Das Borametz


Wir sind ein bisschen überheblich mit unserem wissenschaftlichen Weltbild. Oft sind die nüchternen Erkenntnisse von damals der Stoff für lustige Geschichten von heute.

Wie zum Beispiel beim Borametz. Eine rätselhafte Kreatur Asiens, die halb Pflanze ist und halb Tier. Ein Zoophyt, wie der Brockhaus noch 1811 das erklärt.

Dieses sagenhafte Wesen schauen wir uns heute genauer an, denn die Quellen sind zahlreich. Auch, wenn wir heute darüber lachen.

Es ist aber durchaus anzunehmen, dass künftige Generationen über das, was wir für faktisches Wissen halten, auch schmunzeln werden. Die Welt ist noch lange nicht ausgeforscht!

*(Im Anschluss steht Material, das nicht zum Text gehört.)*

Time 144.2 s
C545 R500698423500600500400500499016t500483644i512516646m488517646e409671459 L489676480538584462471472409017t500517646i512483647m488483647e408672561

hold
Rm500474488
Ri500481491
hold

Download der Sendung hier.
Musik: „La Trace“ von Exit Romeo / CC BY-NC-SA 3.0


Skript zur Sendung

Schon eine tolle Sache, diese Wissenschaft. Oder? Die kann zum Beispiel prima nachweisen, dass Homöopathie völliger Humbug ist. Stimmt’s, Frau Anders?

Dabei haben wir die wissenschaftliche Methode noch nicht besonders lange, wie ich immer wieder ‚mal entdecke. Die Biologie zum Beispiel heißt sich erst seit 1802 so. Ist ja nicht wirklich lange.

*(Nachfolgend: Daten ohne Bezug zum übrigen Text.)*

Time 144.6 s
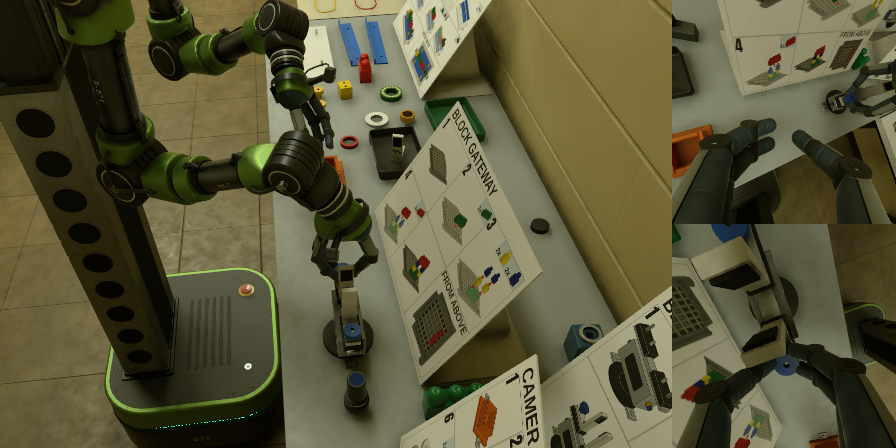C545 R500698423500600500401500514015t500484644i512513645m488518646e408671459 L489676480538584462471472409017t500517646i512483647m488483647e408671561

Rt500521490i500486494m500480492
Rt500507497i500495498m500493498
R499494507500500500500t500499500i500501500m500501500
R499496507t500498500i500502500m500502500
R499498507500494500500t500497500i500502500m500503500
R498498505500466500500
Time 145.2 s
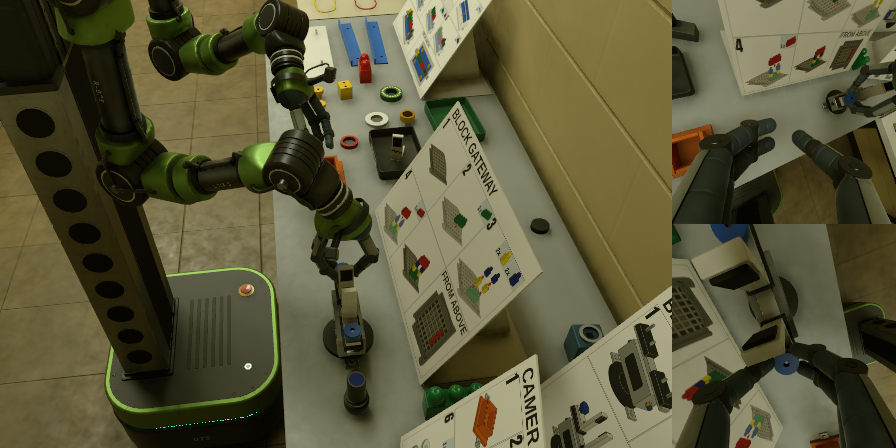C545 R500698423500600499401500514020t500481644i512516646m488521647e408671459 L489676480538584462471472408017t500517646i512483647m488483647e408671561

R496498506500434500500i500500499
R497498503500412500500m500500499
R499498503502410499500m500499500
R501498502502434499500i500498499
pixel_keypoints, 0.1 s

Das ist das Jahr, indem sich Bonaparte zum Konsul auf Lebenszeit wählen lässt und Alexander von Humboldt durch Amerika reist. 1802 beschreibt er als erster die Höhenkrankheit und später den Merkurtransit. Ist übrigens der nächste zentrale im November nächstes Jahr. Und der übernächste dann 2190.

Wir sind mittlerweile ziemlich wissenschaftlich erzogen. Jeder weiß zum Beispiel, dass das Herz nur ein Muskel ist, der Blut durch den Körper pumpt.

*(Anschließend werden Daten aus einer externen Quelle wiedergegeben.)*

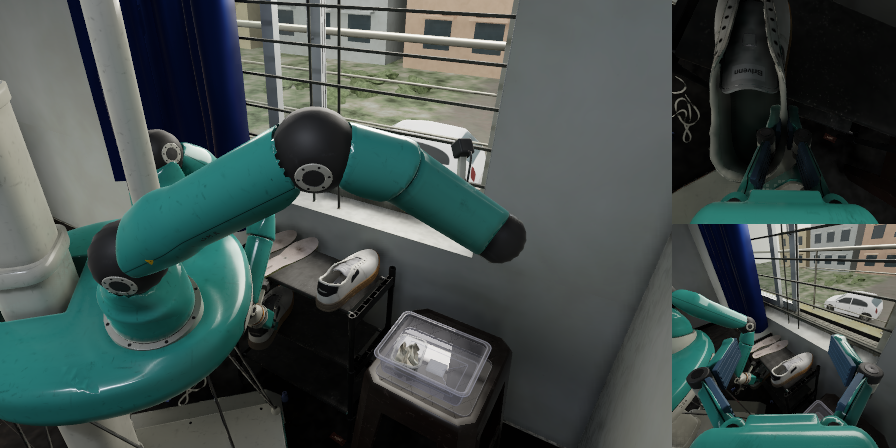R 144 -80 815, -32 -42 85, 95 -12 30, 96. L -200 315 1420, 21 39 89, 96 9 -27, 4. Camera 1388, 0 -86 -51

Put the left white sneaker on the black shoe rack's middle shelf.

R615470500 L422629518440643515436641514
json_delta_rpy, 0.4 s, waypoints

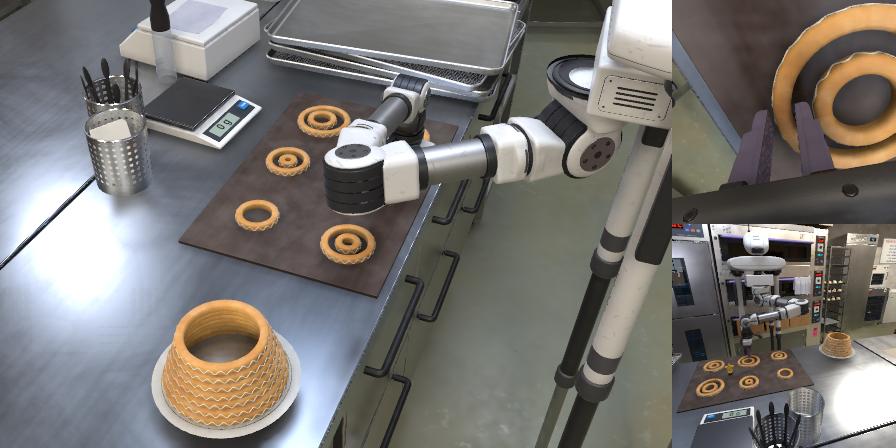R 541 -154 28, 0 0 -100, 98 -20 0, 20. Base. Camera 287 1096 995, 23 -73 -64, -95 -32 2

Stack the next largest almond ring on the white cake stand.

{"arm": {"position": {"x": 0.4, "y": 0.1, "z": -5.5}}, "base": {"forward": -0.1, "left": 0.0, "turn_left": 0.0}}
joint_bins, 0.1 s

Wie muss es gewesen sein, dass nicht zu wissen? Wenn man nicht die geringsten Kenntnisse davon hat, was in so einem Körper passiert, ist dann nicht jeder Mensch irgendwie eine magische Wundermaschine?

Das Leben muss so rätselhaft gewesen sein für die Menschen früher. Leben selber war wie ein Geschenk Gottes. Der Odem Gottes.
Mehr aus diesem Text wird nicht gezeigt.